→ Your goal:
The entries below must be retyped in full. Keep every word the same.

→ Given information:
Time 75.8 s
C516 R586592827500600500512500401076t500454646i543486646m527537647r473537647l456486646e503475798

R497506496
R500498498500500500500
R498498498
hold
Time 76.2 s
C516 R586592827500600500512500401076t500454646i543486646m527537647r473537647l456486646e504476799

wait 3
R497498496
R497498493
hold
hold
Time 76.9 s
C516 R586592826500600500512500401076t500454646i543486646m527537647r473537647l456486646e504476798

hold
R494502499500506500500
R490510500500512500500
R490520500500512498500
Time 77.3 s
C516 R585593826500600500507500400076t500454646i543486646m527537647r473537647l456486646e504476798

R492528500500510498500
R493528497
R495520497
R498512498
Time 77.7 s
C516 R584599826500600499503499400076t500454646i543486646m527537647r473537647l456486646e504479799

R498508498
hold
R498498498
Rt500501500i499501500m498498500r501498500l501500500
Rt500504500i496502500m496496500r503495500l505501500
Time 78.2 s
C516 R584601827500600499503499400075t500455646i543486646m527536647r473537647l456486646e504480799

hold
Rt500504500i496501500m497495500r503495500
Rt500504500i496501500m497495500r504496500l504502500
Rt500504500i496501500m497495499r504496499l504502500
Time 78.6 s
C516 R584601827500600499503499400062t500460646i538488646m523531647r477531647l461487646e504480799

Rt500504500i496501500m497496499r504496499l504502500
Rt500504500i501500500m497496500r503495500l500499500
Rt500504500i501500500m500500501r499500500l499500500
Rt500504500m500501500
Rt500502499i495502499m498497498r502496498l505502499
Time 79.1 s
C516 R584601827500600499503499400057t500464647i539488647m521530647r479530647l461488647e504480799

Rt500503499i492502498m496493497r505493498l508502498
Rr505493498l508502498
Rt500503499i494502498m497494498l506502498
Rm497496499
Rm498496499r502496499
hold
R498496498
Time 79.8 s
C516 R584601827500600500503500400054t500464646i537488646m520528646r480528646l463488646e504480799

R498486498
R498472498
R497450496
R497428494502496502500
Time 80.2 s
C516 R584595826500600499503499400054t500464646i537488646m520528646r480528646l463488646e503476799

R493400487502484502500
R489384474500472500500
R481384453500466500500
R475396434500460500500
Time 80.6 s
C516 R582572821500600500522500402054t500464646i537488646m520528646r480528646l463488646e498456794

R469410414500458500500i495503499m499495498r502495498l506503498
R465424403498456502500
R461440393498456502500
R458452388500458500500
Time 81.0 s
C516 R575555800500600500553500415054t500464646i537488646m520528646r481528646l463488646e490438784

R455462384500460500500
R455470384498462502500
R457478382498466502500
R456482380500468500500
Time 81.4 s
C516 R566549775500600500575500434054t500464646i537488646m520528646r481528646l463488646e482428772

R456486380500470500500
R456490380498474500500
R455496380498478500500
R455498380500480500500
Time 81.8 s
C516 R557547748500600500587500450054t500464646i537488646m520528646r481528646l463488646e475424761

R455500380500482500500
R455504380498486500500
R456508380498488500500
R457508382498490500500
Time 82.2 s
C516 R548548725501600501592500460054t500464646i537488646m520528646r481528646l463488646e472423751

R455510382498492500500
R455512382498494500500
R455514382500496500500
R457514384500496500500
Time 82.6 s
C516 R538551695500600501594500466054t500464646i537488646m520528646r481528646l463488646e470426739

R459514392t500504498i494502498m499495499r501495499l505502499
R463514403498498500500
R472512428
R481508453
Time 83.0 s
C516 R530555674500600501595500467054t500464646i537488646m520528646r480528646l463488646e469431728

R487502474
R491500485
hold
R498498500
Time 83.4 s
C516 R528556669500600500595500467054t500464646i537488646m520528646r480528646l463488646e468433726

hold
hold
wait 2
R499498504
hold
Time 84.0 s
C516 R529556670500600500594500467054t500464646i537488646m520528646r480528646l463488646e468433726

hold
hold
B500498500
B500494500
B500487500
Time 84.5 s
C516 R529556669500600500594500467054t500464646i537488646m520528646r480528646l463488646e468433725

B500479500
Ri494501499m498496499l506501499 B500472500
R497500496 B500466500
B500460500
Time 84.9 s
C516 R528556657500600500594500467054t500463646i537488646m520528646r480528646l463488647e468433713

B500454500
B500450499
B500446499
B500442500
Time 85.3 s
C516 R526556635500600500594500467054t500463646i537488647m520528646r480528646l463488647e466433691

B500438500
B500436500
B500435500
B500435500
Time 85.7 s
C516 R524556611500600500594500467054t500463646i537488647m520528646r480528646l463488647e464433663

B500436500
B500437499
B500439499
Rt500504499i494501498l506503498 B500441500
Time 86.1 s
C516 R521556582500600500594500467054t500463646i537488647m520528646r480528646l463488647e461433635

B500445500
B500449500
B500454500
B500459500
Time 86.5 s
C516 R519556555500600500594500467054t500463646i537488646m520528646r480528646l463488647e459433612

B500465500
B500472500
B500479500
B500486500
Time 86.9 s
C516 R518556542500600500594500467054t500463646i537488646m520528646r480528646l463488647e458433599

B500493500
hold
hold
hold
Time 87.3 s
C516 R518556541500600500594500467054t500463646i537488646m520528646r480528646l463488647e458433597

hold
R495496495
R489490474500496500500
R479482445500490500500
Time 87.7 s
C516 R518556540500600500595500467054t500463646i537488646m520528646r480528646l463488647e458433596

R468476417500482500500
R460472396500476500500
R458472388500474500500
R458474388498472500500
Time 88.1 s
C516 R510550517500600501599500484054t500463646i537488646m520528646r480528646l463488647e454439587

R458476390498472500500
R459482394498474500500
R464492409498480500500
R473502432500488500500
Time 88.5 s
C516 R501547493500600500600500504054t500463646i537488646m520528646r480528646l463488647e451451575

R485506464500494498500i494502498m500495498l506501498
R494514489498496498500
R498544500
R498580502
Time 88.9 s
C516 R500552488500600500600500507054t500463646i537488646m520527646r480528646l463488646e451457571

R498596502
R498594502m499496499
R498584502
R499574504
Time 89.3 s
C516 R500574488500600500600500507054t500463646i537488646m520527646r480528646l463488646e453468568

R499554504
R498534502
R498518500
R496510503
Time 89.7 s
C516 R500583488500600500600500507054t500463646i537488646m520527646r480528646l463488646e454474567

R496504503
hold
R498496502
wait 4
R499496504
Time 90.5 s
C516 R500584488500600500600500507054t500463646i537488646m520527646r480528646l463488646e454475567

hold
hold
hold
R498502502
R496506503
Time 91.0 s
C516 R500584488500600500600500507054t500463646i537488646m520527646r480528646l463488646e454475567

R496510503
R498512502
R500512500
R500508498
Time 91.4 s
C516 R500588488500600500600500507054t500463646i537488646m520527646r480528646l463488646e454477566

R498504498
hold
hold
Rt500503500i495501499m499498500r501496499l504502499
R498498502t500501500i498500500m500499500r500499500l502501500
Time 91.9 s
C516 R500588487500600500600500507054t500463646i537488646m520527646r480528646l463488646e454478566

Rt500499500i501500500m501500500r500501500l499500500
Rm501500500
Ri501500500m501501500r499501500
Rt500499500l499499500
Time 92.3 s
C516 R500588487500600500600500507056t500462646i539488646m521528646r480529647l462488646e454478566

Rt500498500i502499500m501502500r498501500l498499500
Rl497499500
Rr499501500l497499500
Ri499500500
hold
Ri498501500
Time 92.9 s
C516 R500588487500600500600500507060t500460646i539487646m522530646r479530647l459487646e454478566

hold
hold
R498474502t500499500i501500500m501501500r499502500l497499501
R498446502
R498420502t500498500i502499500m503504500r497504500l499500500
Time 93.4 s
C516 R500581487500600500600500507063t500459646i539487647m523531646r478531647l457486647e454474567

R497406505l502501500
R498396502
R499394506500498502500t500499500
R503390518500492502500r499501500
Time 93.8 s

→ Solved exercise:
Time 75.8 s
C516 R586592827500600500512500401076t500454646i543486646m527537647r473537647l456486646e503475798

R497506496
R500498498500500500500
R498498498
hold
Time 76.2 s
C516 R586592827500600500512500401076t500454646i543486646m527537647r473537647l456486646e504476799

wait 3
R497498496
R497498493
hold
hold
Time 76.9 s
C516 R586592826500600500512500401076t500454646i543486646m527537647r473537647l456486646e504476798

hold
R494502499500506500500
R490510500500512500500
R490520500500512498500
Time 77.3 s
C516 R585593826500600500507500400076t500454646i543486646m527537647r473537647l456486646e504476798

R492528500500510498500
R493528497
R495520497
R498512498
Time 77.7 s
C516 R584599826500600499503499400076t500454646i543486646m527537647r473537647l456486646e504479799

R498508498
hold
R498498498
Rt500501500i499501500m498498500r501498500l501500500
Rt500504500i496502500m496496500r503495500l505501500
Time 78.2 s
C516 R584601827500600499503499400075t500455646i543486646m527536647r473537647l456486646e504480799

hold
Rt500504500i496501500m497495500r503495500
Rt500504500i496501500m497495500r504496500l504502500
Rt500504500i496501500m497495499r504496499l504502500
Time 78.6 s
C516 R584601827500600499503499400062t500460646i538488646m523531647r477531647l461487646e504480799

Rt500504500i496501500m497496499r504496499l504502500
Rt500504500i501500500m497496500r503495500l500499500
Rt500504500i501500500m500500501r499500500l499500500
Rt500504500m500501500
Rt500502499i495502499m498497498r502496498l505502499
Time 79.1 s
C516 R584601827500600499503499400057t500464647i539488647m521530647r479530647l461488647e504480799

Rt500503499i492502498m496493497r505493498l508502498
Rr505493498l508502498
Rt500503499i494502498m497494498l506502498
Rm497496499
Rm498496499r502496499
hold
R498496498
Time 79.8 s
C516 R584601827500600500503500400054t500464646i537488646m520528646r480528646l463488646e504480799

R498486498
R498472498
R497450496
R497428494502496502500
Time 80.2 s
C516 R584595826500600499503499400054t500464646i537488646m520528646r480528646l463488646e503476799

R493400487502484502500
R489384474500472500500
R481384453500466500500
R475396434500460500500
Time 80.6 s
C516 R582572821500600500522500402054t500464646i537488646m520528646r480528646l463488646e498456794

R469410414500458500500i495503499m499495498r502495498l506503498
R465424403498456502500
R461440393498456502500
R458452388500458500500
Time 81.0 s
C516 R575555800500600500553500415054t500464646i537488646m520528646r481528646l463488646e490438784

R455462384500460500500
R455470384498462502500
R457478382498466502500
R456482380500468500500
Time 81.4 s
C516 R566549775500600500575500434054t500464646i537488646m520528646r481528646l463488646e482428772

R456486380500470500500
R456490380498474500500
R455496380498478500500
R455498380500480500500
Time 81.8 s
C516 R557547748500600500587500450054t500464646i537488646m520528646r481528646l463488646e475424761

R455500380500482500500
R455504380498486500500
R456508380498488500500
R457508382498490500500
Time 82.2 s
C516 R548548725501600501592500460054t500464646i537488646m520528646r481528646l463488646e472423751

R455510382498492500500
R455512382498494500500
R455514382500496500500
R457514384500496500500
Time 82.6 s
C516 R538551695500600501594500466054t500464646i537488646m520528646r481528646l463488646e470426739

R459514392t500504498i494502498m499495499r501495499l505502499
R463514403498498500500
R472512428
R481508453
Time 83.0 s
C516 R530555674500600501595500467054t500464646i537488646m520528646r480528646l463488646e469431728

R487502474
R491500485
hold
R498498500
Time 83.4 s
C516 R528556669500600500595500467054t500464646i537488646m520528646r480528646l463488646e468433726

hold
hold
wait 2
R499498504
hold
Time 84.0 s
C516 R529556670500600500594500467054t500464646i537488646m520528646r480528646l463488646e468433726

hold
hold
B500498500
B500494500
B500487500
Time 84.5 s
C516 R529556669500600500594500467054t500464646i537488646m520528646r480528646l463488646e468433725

B500479500
Ri494501499m498496499l506501499 B500472500
R497500496 B500466500
B500460500
Time 84.9 s
C516 R528556657500600500594500467054t500463646i537488646m520528646r480528646l463488647e468433713

B500454500
B500450499
B500446499
B500442500
Time 85.3 s
C516 R526556635500600500594500467054t500463646i537488647m520528646r480528646l463488647e466433691

B500438500
B500436500
B500435500
B500435500
Time 85.7 s
C516 R524556611500600500594500467054t500463646i537488647m520528646r480528646l463488647e464433663

B500436500
B500437499
B500439499
Rt500504499i494501498l506503498 B500441500
Time 86.1 s
C516 R521556582500600500594500467054t500463646i537488647m520528646r480528646l463488647e461433635

B500445500
B500449500
B500454500
B500459500
Time 86.5 s
C516 R519556555500600500594500467054t500463646i537488646m520528646r480528646l463488647e459433612

B500465500
B500472500
B500479500
B500486500
Time 86.9 s
C516 R518556542500600500594500467054t500463646i537488646m520528646r480528646l463488647e458433599

B500493500
hold
hold
hold
Time 87.3 s
C516 R518556541500600500594500467054t500463646i537488646m520528646r480528646l463488647e458433597

hold
R495496495
R489490474500496500500
R479482445500490500500
Time 87.7 s
C516 R518556540500600500595500467054t500463646i537488646m520528646r480528646l463488647e458433596

R468476417500482500500
R460472396500476500500
R458472388500474500500
R458474388498472500500
Time 88.1 s
C516 R510550517500600501599500484054t500463646i537488646m520528646r480528646l463488647e454439587

R458476390498472500500
R459482394498474500500
R464492409498480500500
R473502432500488500500
Time 88.5 s
C516 R501547493500600500600500504054t500463646i537488646m520528646r480528646l463488647e451451575

R485506464500494498500i494502498m500495498l506501498
R494514489498496498500
R498544500
R498580502
Time 88.9 s
C516 R500552488500600500600500507054t500463646i537488646m520527646r480528646l463488646e451457571

R498596502
R498594502m499496499
R498584502
R499574504
Time 89.3 s
C516 R500574488500600500600500507054t500463646i537488646m520527646r480528646l463488646e453468568

R499554504
R498534502
R498518500
R496510503
Time 89.7 s
C516 R500583488500600500600500507054t500463646i537488646m520527646r480528646l463488646e454474567

R496504503
hold
R498496502
wait 4
R499496504
Time 90.5 s
C516 R500584488500600500600500507054t500463646i537488646m520527646r480528646l463488646e454475567

hold
hold
hold
R498502502
R496506503
Time 91.0 s
C516 R500584488500600500600500507054t500463646i537488646m520527646r480528646l463488646e454475567

R496510503
R498512502
R500512500
R500508498
Time 91.4 s
C516 R500588488500600500600500507054t500463646i537488646m520527646r480528646l463488646e454477566

R498504498
hold
hold
Rt500503500i495501499m499498500r501496499l504502499
R498498502t500501500i498500500m500499500r500499500l502501500
Time 91.9 s
C516 R500588487500600500600500507054t500463646i537488646m520527646r480528646l463488646e454478566

Rt500499500i501500500m501500500r500501500l499500500
Rm501500500
Ri501500500m501501500r499501500
Rt500499500l499499500
Time 92.3 s
C516 R500588487500600500600500507056t500462646i539488646m521528646r480529647l462488646e454478566

Rt500498500i502499500m501502500r498501500l498499500
Rl497499500
Rr499501500l497499500
Ri499500500
hold
Ri498501500
Time 92.9 s
C516 R500588487500600500600500507060t500460646i539487646m522530646r479530647l459487646e454478566

hold
hold
R498474502t500499500i501500500m501501500r499502500l497499501
R498446502
R498420502t500498500i502499500m503504500r497504500l499500500
Time 93.4 s
C516 R500581487500600500600500507063t500459646i539487647m523531646r478531647l457486647e454474567

R497406505l502501500
R498396502
R499394506500498502500t500499500
R503390518500492502500r499501500
Time 93.8 s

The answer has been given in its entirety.